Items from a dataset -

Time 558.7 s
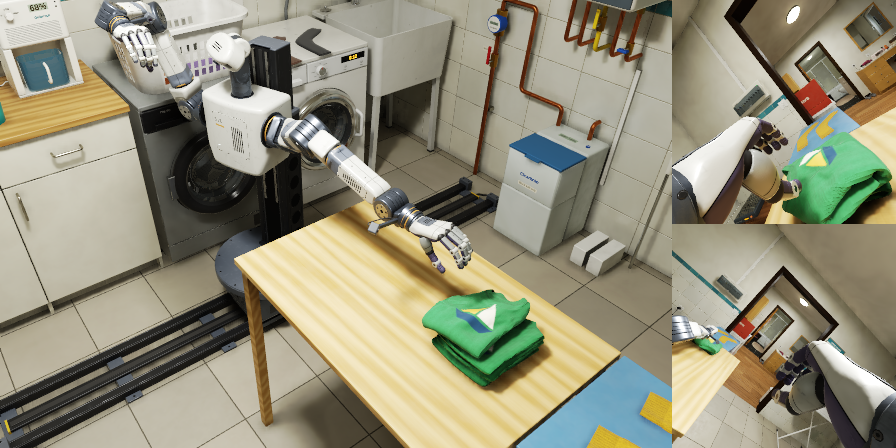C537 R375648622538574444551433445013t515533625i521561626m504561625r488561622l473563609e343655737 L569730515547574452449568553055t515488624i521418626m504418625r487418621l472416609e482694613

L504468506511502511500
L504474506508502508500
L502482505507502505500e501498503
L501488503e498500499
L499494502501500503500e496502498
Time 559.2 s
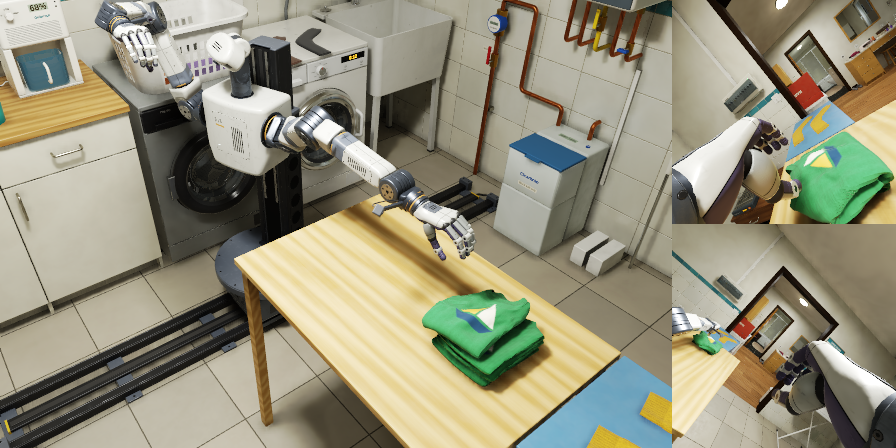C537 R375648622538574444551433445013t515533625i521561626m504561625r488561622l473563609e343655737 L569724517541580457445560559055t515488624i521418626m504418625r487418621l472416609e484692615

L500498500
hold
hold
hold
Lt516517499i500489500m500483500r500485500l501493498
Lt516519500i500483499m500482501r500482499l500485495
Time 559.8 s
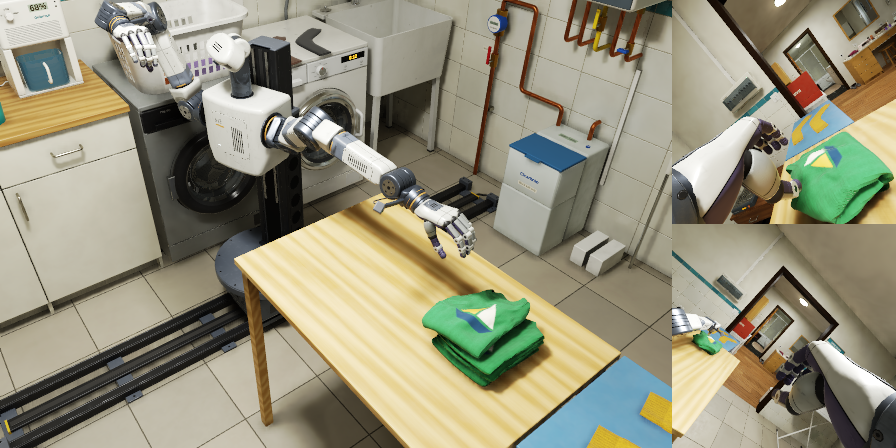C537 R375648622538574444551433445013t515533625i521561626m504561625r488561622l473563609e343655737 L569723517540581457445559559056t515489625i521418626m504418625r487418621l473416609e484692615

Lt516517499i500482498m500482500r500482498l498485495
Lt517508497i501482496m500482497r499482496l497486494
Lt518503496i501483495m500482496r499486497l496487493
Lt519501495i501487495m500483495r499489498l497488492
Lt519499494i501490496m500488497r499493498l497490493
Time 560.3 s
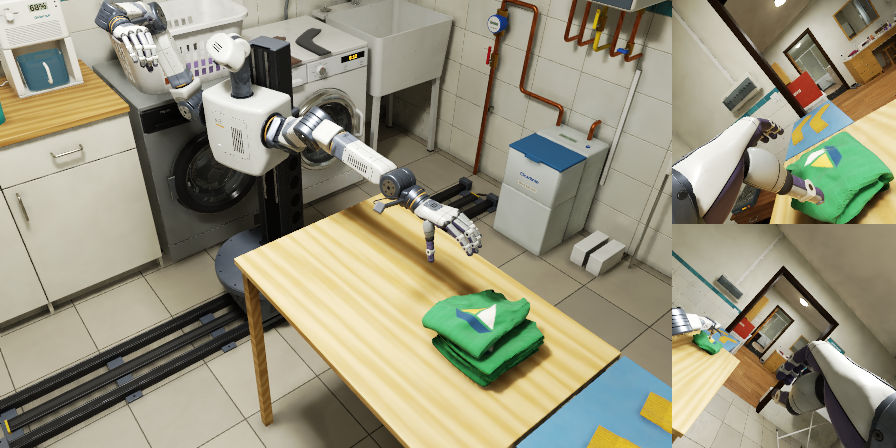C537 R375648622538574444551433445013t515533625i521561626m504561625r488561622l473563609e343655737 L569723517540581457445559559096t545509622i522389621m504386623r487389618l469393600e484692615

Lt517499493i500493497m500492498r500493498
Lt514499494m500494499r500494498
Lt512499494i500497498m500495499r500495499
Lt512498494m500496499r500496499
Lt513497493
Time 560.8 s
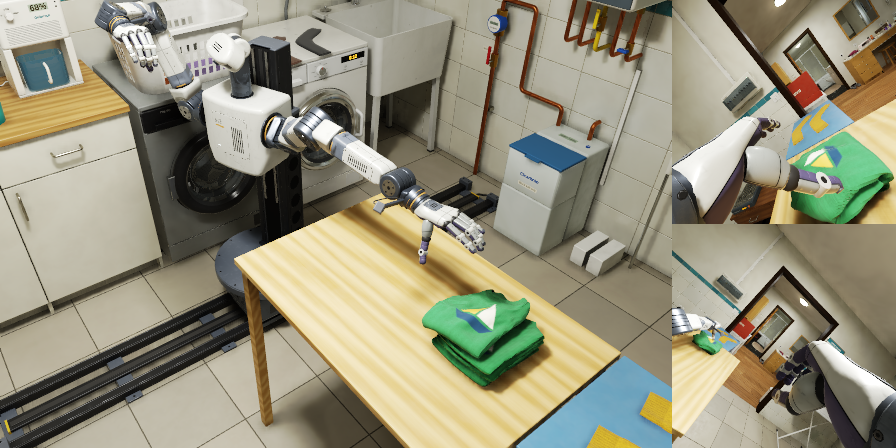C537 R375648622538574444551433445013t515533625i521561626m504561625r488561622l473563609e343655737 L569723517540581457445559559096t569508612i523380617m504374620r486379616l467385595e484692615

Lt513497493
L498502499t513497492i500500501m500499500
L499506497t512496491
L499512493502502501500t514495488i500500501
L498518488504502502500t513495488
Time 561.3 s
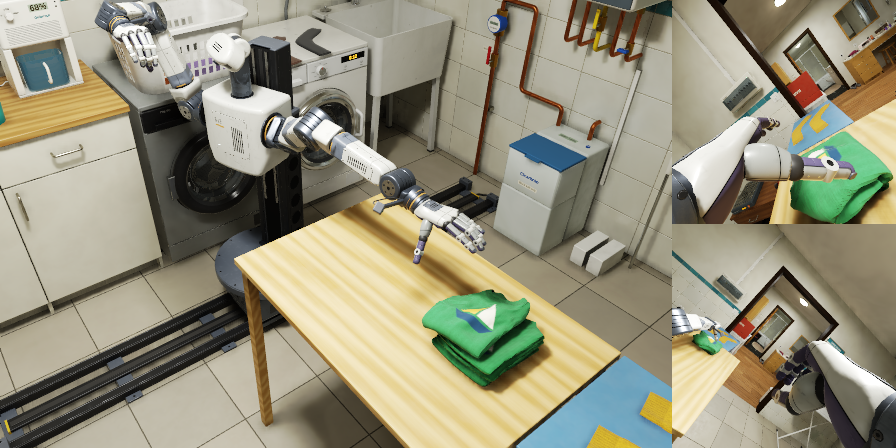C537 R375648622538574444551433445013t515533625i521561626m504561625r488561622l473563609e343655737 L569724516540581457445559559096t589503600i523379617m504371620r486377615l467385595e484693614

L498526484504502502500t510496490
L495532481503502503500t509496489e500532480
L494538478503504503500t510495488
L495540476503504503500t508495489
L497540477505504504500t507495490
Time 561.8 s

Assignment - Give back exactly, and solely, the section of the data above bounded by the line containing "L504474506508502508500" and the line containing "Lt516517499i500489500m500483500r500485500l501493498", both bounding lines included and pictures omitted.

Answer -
L504474506508502508500
L502482505507502505500e501498503
L501488503e498500499
L499494502501500503500e496502498
Time 559.2 s
C537 R375648622538574444551433445013t515533625i521561626m504561625r488561622l473563609e343655737 L569724517541580457445560559055t515488624i521418626m504418625r487418621l472416609e484692615

L500498500
hold
hold
hold
Lt516517499i500489500m500483500r500485500l501493498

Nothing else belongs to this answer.